В тревоге пестрой и бесплодной

Большого света и двора…

Рядом, в форме подчеркнутого параллелизма, поставлены два союза “и”, две, как будто тождественные, грамматические конструкции. Однако они не тождественны, а параллельны, и сопоставление их лишь подчеркивает разницу. Во втором случае “и” соединяет настолько равные члены, что даже теряет характер средства соединения. Выражение “большой свет и двор” сливается в одно фразеологическое целое, отдельные компоненты которого утрачивают самостоятельность. В первом случае союз “и” соединяет не только разнородные, но и разноплановые понятия. Утверждая их параллельность, он способствует выделению в их значениях некоего семантического пятна — архисемы, а понятия эти, в свою очередь, поскольку явно ощущается разница между архисемой и каждым из них в отдельности, бросают на семантику союза отсвет противительного значения. Это значение отношения между понятиями “пестрый” и “бесплодный” могло бы пройти неощутимым, если бы первое “и” не было параллельно второму, в котором этот оттенок начисто отсутствует и, следовательно, выделяется в акте сопоставления.

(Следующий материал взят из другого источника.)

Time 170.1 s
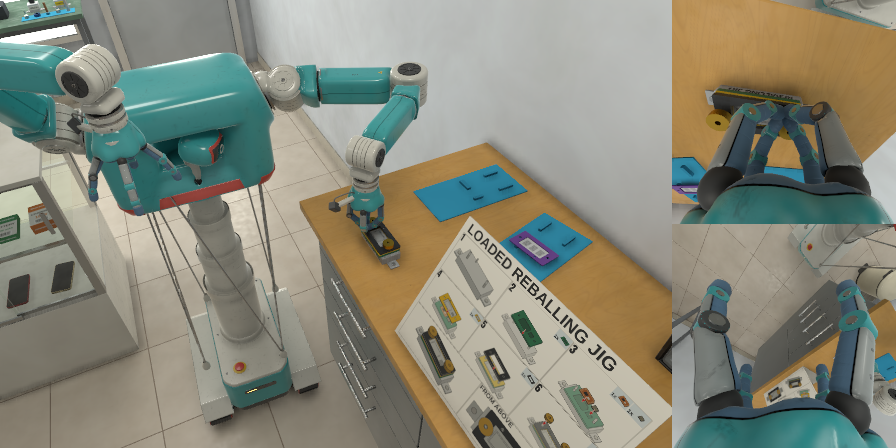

Подобные же примеры того, что грамматические элементы приобретают в поэзии особый смысл, можно было бы продолжить для всех грамматических классов.

Глубокая мысль Р.Якобсона нуждается, на наш взгляд, лишь в одной коррективе. Увлекшись красивой параллелью грамматики и геометрии, Р.Якобсон склонен противопоставлять грамматические — чисто реляционные значения — материальным лексическим. В поэзии безусловное разграничение этих уровней (при большей, как мы уже отмечали, независимости, чем на уровне звуков поэтической речи) не представляется возможным. Это очень хорошо заметно на примере тех же местоимений, отношения которых конструируют модель поэтического мира, в то время как конструкция содержания самого этого местоимения часто оказывается в зависимости от всего понятийного (лексико-семантического) строя произведения в целом.

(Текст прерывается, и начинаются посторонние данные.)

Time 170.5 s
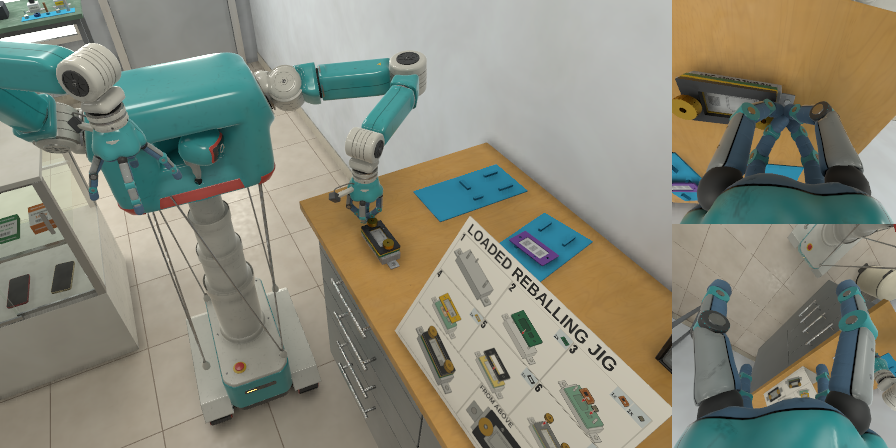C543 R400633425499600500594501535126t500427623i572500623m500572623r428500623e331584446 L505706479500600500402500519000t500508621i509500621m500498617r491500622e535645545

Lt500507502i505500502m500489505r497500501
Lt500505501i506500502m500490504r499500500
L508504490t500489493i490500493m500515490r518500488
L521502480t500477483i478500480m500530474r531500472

Поясним мысль примером. Остановимся на стихотворении Лермонтова “Дума” — одном из наиболее ярких в русской поэзии примеров раскрытия основной авторской мысли через систему субъектно-объектных отношений, нашедших выражение главным образом в местоимениях. Но это же стихотворение — яркий пример связи между чисто реляционным и вещественным планами. Отдельные в языке, они соотнесены в стихотворении, поскольку и субъект (“я”), и объект (здесь — “мы”) берутся не в общеязыковом смысле, а моделируются на глазах у читателя.

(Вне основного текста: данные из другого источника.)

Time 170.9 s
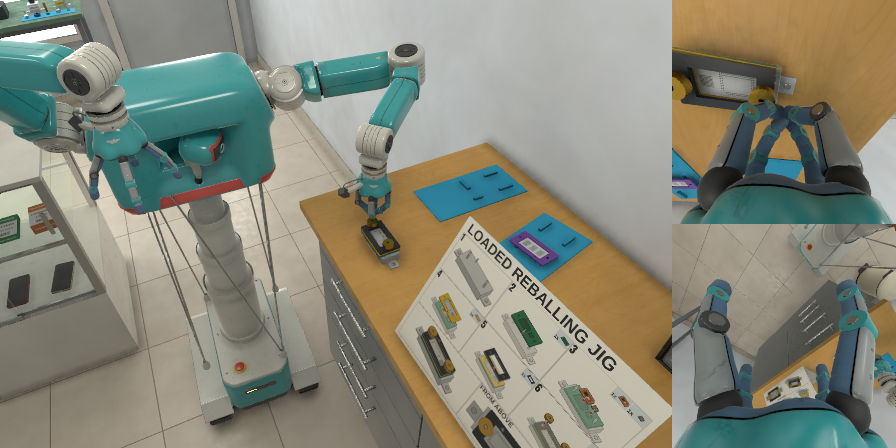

Начало стихотворения манифестирует разделение субъекта и объекта. Субъект дан в форме местоимения первого лица ед. числа — “я”, объект — местоимения третьего лица ед. числа “состарится оно”, “его грядущее” и прямо назван — “поколенье”. Расположение субъекта и объекта по грамматической схеме: подлежащее — дополнение со связью, между ними — сказуемое, выраженное переходным глаголом “гляжу”:

Я гляжу на поколенье —

резко разделяет их как две отдельные и противопоставленные сферы. Действие это: “гляжу” — имеет не только направление, но и эмоциональную окраску, переданную обстоятельством образа действия “печально” и еще более углубляющую пропасть между “я” и “оно”.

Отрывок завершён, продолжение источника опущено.